Donald J. Salls (June 24, 1919 – January 2, 2021) was an American college football player and coach. He served as the head football coach at Jacksonville State University from 1946 to 1952 and from 1954 to 1964. He was a World War II veteran and a Purple Heart recipient.

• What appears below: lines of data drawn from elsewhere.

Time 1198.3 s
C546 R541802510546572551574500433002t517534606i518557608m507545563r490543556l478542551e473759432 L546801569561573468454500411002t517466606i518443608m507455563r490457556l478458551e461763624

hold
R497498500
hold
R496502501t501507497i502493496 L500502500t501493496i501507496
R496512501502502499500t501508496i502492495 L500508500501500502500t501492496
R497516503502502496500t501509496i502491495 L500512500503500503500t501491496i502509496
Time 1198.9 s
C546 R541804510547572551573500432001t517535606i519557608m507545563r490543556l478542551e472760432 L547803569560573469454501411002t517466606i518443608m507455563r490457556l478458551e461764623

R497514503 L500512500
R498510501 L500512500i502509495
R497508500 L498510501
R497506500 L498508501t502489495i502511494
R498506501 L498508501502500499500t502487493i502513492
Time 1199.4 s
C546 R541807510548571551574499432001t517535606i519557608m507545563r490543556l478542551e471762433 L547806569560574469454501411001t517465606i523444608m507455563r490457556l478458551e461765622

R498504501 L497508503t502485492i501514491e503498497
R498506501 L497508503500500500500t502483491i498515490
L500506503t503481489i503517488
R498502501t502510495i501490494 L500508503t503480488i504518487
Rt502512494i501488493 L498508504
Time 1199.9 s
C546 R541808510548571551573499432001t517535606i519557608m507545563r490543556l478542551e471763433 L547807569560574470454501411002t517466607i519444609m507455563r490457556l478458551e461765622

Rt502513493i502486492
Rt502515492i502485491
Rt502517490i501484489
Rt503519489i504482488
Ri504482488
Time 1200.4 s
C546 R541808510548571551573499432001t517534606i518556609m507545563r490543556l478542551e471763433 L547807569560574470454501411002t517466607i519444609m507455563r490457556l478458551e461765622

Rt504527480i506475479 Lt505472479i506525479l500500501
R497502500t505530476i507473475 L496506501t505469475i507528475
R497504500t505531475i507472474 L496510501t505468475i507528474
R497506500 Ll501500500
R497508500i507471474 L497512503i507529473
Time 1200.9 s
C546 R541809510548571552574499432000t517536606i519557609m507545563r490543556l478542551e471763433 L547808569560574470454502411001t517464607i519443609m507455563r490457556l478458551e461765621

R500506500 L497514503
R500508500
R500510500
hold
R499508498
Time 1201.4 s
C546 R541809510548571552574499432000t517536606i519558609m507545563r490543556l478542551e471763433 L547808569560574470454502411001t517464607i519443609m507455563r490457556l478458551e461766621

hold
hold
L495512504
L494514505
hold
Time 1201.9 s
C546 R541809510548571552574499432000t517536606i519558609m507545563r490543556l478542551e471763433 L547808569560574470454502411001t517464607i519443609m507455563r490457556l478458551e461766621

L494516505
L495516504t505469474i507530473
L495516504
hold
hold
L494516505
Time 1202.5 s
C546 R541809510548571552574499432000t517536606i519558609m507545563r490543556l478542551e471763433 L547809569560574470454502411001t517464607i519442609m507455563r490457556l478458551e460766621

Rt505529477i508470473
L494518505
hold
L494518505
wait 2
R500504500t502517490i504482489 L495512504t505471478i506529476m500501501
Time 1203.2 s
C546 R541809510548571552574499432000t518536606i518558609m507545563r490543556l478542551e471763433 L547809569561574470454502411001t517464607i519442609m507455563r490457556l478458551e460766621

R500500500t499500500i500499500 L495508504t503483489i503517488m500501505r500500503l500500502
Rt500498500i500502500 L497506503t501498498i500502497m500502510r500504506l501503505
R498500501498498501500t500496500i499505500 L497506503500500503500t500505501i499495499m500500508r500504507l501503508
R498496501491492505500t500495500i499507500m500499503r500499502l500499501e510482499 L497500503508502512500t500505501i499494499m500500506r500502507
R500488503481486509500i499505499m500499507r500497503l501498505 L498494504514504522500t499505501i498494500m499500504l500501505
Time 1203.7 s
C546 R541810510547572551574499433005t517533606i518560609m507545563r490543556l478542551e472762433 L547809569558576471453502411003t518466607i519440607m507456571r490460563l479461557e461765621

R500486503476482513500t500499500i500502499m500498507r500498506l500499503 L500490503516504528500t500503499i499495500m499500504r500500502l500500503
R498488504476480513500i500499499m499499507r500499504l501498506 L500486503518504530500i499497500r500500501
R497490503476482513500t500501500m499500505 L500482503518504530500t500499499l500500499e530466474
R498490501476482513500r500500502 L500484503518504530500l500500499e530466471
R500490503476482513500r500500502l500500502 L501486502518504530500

He died in January 2021 at the age of 101.

==Head coaching record==

| Year | Team | Overall | Conference | Standing | Bowl/playoffs |
Jacksonville State Gamecocks (Alabama Intercollegiate Conference) (1946–1952, 1954–1958)
| 1946 | Jacksonville State | 3–5–1 | 1–1–1 | 3rd |  |
| 1947 | Jacksonville State | 9–0 | 3–0 | 1st |  |
| 1948 | Jacksonville State | 8–1–1 | 4–0 | 1st | W Paper Bowl |
| 1949 | Jacksonville State | 6–3 | 3–2 | 3rd | W Paper Bowl |
| 1950 | Jacksonville State | 6–2–1 | 2–1 |  | L Paper Bowl |
| 1951 | Jacksonville State | 3–3–2 | 2–0 |  |  |
| 1952 | Jacksonville State | 3–6 | 0–3 |  |  |
| 1954 | Jacksonville State | 7–2–1 | 2–1 |  |  |
| 1955 | Jacksonville State | 10–1 | 2–1 |  | W Refrigerator Bowl |
| 1956 | Jacksonville State | 5–3 | 2–1 |  |  |
| 1957 | Jacksonville State | 4–4 | 2–0 | T–1st |  |
| 1958 | Jacksonville State | 5–4 | 2–0 |  |  |
Jacksonville State Gamecocks (Alabama Collegiate Conference) (1959–1964)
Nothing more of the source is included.